To this day, I'm still surprised that we get Google Trends for free.

Recently I've been trying to scrape the trends and incorporate it more into my weekly reports.

But, as you might know, scraping Google is pretty hard to do at scale.

So I've used Python and Scrape.do to create automated scrapers that go and check the trends for me regularly.

I'm not going to lie, it gets pretty complex at times but it's worth it.

You can find the complete scripts in the GitHub repository.

Google Trends explore page showing interest over time chart and related queries

Google Trends explore data covers three datasets for any keyword: interest over time (a 0-100 index over a configurable timeframe), interest by region (country or state-level breakdown), and related queries (top and rising).

The explore page at trends.google.com/trends/explore does not embed this data in the initial HTML. It loads a shell page, then populates charts and tables through internal API calls to trends.google.com/trends/api/.
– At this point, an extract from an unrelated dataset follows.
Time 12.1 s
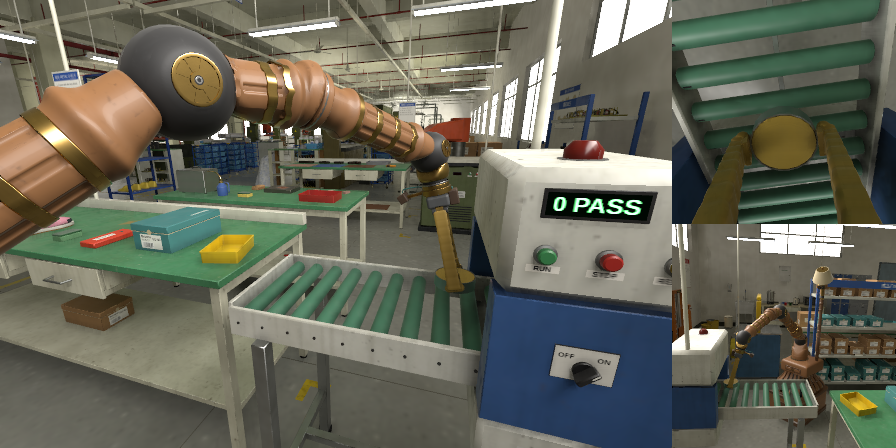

Chrome DevTools Network tab showing internal API calls to /api/widgetdata/ endpoints

The internal API uses a two-step flow: a request to the /explore endpoint returns widget tokens (one per data type), then each token is exchanged against a /widgetdata/ endpoint to fetch the actual data. No browser rendering is needed. The API returns JSON (prefixed with )]}' as an anti-XSSI measure), so the scraper works with plain HTTP requests through Scrape.do.

Prerequisites

The scraper uses only requests and standard library modules:

pip install requests

A Scrape.do account provides the API token. Free tier available at scrape.do/register.
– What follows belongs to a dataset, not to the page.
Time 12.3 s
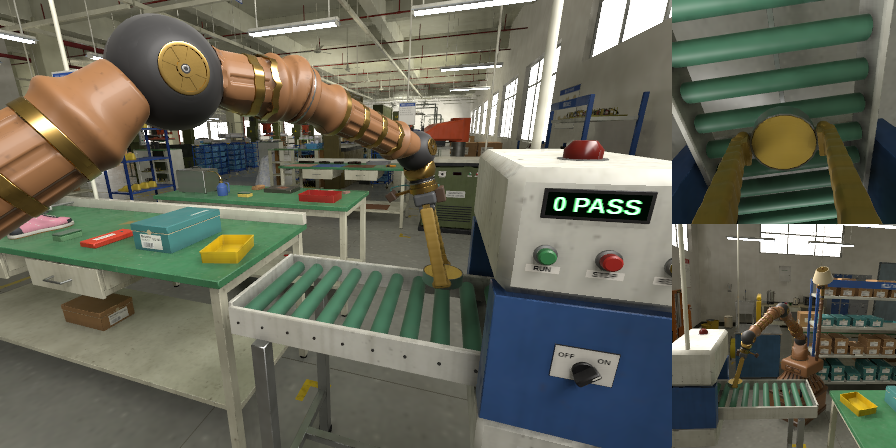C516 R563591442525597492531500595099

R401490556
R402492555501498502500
Scrape.do dashboard showing the API token field

Configuration Parameters

The script exposes six configuration variables that control what data gets fetched:

import requests
from urllib.parse import quote
import json

token = "<your_token>"
keyword = "coffee"
timeframe = "today 3-m"
geo = ""           # "" = worldwide; "US", "GB", "TR" = country; "US-CA" = state
category = 0       # 0 = all; 3 = Business, 71 = Science/Tech
property_filter = ""  # "" = Web, "youtube", "news", "images", "froogle"
hl = "en-GB"
tz = -180          # minutes offset: -180 = UTC+3, 0 = UTC

keyword is the search term to track. geo filters by geography (empty for worldwide, country codes like "US" or state codes like "US-CA" to narrow down). timeframe controls the date range: "now 1-H" (past hour), "today 1-m" (past 30 days), "today 3-m" (past 90 days), "today 12-m" (past 12 months), "today 5-y" (past 5 years). property_filter selects the search property: empty for Web Search, "youtube" for YouTube, "news" for Google News.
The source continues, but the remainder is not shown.